El burro pintor.

Fábula que acaba de acontecer. Exasperados unos cuantos hombres de pluma, de pincel, de buen humor y de pésimas intenciones, de ver cómo todos los años en el salón de los Indépendants, unos cuantos sofisticadores cabelludos y unos cuantos ignorantes atrevidos, entre algunos innovadores de talento que pierden, naturalmente, con la vecindad, exponen croûtes, innominables y mamarrachos indescriptibles, ante los cuales no faltan zopencos que creen ver lo invisible y adivinar el ombligo del símbolo; aquellos hombres, digo, de pluma, de pincel, de buen humor y de pésimas intenciones, fueron a un café de Montmartre, en cuyo patio hay un burro, ataron a la cola de éste un pincel, colocaron hábilmente la tela preparada, y colazo va y colazo viene, mojado el apéndice en colores vivos y distintos, resultó un cuadro de un ultraimpresionismo capaz de hacer aullar perros de piedra. Antes habíase lanzado un manifiesto como el de los pintores amigos del poeta Marinetti. Y al asno, que se llama Lolo, se le hizo aparecer como jefe de la escuela Excesivista, con el nombre italiano de Joaquín Kafael Boronali, Boronali, Aliborón anagramado. Todo bajo el amparo de la vieja alegría gala y el patronato del cura de Meudon.

El cuadro del burro se expuso en el mentado Salón de los Independientes. Más independencia no puede seguramente haber. Charles Morice y otros varones apasionados del arte han protestado por la ocurrencia de los desenfadados. Pero las gentes han reído, y los organizadores del Salón de los Independientes han recibido una buena indicación.

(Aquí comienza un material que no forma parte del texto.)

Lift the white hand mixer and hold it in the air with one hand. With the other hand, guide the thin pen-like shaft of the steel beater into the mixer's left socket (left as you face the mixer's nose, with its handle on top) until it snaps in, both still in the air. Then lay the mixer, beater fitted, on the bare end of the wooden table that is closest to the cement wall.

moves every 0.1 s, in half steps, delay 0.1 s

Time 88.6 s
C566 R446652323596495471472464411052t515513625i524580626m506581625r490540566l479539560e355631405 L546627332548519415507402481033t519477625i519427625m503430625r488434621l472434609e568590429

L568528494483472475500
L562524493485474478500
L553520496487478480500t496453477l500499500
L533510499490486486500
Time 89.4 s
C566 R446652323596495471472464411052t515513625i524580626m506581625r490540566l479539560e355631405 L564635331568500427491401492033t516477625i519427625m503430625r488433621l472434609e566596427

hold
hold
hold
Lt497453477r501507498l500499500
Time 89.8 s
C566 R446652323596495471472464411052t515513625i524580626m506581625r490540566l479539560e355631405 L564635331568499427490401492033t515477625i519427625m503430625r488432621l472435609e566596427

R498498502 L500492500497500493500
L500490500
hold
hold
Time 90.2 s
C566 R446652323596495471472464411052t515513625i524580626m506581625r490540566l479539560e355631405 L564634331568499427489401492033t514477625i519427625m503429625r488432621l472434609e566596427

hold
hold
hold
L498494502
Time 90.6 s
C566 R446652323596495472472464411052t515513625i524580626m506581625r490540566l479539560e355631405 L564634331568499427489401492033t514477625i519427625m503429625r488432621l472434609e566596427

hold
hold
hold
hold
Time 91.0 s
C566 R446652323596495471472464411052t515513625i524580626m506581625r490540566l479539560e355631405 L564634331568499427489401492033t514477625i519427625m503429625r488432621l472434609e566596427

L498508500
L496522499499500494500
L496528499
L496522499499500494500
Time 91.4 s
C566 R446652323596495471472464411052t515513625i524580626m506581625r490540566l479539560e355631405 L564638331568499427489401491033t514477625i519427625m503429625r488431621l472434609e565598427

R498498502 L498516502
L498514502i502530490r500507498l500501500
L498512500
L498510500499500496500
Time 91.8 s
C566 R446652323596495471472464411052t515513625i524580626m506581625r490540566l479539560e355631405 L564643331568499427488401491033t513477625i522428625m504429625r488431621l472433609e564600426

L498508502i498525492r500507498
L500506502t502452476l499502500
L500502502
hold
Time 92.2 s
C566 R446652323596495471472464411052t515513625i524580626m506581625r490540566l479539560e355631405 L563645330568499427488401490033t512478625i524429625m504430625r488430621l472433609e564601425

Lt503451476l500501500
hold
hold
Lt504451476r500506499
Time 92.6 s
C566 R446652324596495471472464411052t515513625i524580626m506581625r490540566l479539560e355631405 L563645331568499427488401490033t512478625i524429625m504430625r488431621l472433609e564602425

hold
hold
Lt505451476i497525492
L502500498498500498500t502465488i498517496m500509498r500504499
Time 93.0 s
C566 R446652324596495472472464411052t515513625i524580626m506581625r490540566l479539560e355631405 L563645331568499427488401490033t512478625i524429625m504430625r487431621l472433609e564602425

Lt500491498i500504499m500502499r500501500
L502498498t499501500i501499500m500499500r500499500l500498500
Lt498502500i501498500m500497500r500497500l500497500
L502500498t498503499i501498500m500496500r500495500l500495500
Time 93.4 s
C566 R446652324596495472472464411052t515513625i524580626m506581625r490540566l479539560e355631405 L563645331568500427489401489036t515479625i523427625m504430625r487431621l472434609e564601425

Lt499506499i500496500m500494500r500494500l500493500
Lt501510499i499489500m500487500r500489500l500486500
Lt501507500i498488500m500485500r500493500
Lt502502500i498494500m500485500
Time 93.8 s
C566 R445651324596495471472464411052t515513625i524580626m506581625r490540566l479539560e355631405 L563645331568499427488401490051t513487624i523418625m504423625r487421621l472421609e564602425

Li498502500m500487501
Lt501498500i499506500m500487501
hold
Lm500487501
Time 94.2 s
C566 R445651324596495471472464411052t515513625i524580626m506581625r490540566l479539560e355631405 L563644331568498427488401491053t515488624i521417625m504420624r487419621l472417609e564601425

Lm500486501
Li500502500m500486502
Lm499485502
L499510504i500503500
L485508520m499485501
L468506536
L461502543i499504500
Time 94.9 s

Y uno de los artistas que exponen juntos con Boronali ha tenido, sin embargo, la mejor palabra risueña:

—Es verdad—ha dicho—que este año en nuestro salón hay un cuadro de un burro. Pero en los salones oficiales hay cuadros, no de uno, sino de mil burros.

Y como es quien ha reído el último, es quien ha reído mejor. Y un humorista ha puesto en boca del cuadrúpedo reflexiones como éstas:—«Puedo rebuznar; ahora he conocido la gloria... He gustado de las vanidades humanas y he encontrado que tienen menos sabor que los cardos...»

«Cuando París supo por las gacetas que el jefe de la escuela Excesivista pacía hierba sobre la butte Montmartre, las muchedumbres subieron en filas apretadas. Las gentes venían por centenares a admirarme. Los unos acariciaban mi flaco espinazo, los otros me ofrecían golosinas, muchos, en fin, discutían sobre pintura por la primera vez, no habiéndose ocupado nunca de pintura, almas simples, hasta que un pollino se puso a pintar con la cola. Desde luego, gracias a mi cuadro, el Salón de los Independientes, triste amontonamiento, ha conocido este año la boga y ganado admirables entradas, que no me agradece. Lo que me ha complacido sobre todo es que se han escrito al respecto cosas muy divertidas. No hay una sola gaceta, desde Le Figaro hasta L´Avenir du Sénégal y Le Moniteur des Îles Fidji, que no hayan filosofado sobre mi caso. Todo el mundo ha reído, me dicen, menos cierto periodista de un diario, quien, no habiendo comprendido, expresó palabras severas. Esto no me disgustó, pues es bueno en una fiesta contar con un hombre furioso, pues su cólera intempestiva aumenta la hilaridad de los otros. Cierto crítico ha querido compararse con Homero, cosa que me ha complacido. Otro crítico ha escrito que prefiere mi pintura a la de Turnes, cosa que me ha sorprendido. Ya sé ahora en qué consiste la pintura para muchas gentes: consiste en colocar en un cuadro, de preferencia dorado, una tela untada de colores variados. Siempre se encuentra un público que admire. Los embadurnadores que llenan el Salón des Indépendants y ahogan con sus producciones, que se podrían atribuir a geómetras dementes, las obras notables con que justamente se enorgullece esta exposición, han hecho mal en enojarse. No había entre ellos sino un asno más». Y agrega el humorista, que habiendo empezado a andar el jumento, le preguntó:

—¿A dónde vas, Boronali?

—«Voy a juntarme en la historia gloriosa de los hombres, con el caballo negro de Boulanger».

Hubiera podido agregar que con la burra de Balaam, con su colega de Turmeda, con el asno de Kant, con el de Víctor Hugo. Y, para no ir tan lejos, a la Porte-Saint-Martin, a hacer figura entre los animales de Chantecler.